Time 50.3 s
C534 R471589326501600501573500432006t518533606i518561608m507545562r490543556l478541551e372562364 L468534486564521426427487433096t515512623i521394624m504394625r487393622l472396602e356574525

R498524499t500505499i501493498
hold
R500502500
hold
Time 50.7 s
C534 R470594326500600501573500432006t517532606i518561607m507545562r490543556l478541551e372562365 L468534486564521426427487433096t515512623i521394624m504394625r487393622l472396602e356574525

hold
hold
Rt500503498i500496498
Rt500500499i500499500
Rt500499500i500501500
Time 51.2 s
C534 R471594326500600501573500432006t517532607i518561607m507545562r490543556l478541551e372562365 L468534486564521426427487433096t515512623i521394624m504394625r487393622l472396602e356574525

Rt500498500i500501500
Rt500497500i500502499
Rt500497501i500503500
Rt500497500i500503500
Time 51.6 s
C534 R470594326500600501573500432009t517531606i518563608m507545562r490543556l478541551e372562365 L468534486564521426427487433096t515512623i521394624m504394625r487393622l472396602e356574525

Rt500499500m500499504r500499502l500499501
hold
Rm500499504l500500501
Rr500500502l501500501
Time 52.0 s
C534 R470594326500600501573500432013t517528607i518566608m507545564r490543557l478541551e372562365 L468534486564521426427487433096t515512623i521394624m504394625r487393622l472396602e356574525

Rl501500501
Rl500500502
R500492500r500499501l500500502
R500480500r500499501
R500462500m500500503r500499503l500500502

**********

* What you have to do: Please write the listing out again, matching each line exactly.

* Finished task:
Time 50.3 s
C534 R471589326501600501573500432006t518533606i518561608m507545562r490543556l478541551e372562364 L468534486564521426427487433096t515512623i521394624m504394625r487393622l472396602e356574525

R498524499t500505499i501493498
hold
R500502500
hold
Time 50.7 s
C534 R470594326500600501573500432006t517532606i518561607m507545562r490543556l478541551e372562365 L468534486564521426427487433096t515512623i521394624m504394625r487393622l472396602e356574525

hold
hold
Rt500503498i500496498
Rt500500499i500499500
Rt500499500i500501500
Time 51.2 s
C534 R471594326500600501573500432006t517532607i518561607m507545562r490543556l478541551e372562365 L468534486564521426427487433096t515512623i521394624m504394625r487393622l472396602e356574525

Rt500498500i500501500
Rt500497500i500502499
Rt500497501i500503500
Rt500497500i500503500
Time 51.6 s
C534 R470594326500600501573500432009t517531606i518563608m507545562r490543556l478541551e372562365 L468534486564521426427487433096t515512623i521394624m504394625r487393622l472396602e356574525

Rt500499500m500499504r500499502l500499501
hold
Rm500499504l500500501
Rr500500502l501500501
Time 52.0 s
C534 R470594326500600501573500432013t517528607i518566608m507545564r490543557l478541551e372562365 L468534486564521426427487433096t515512623i521394624m504394625r487393622l472396602e356574525

Rl501500501
Rl500500502
R500492500r500499501l500500502
R500480500r500499501
R500462500m500500503r500499503l500500502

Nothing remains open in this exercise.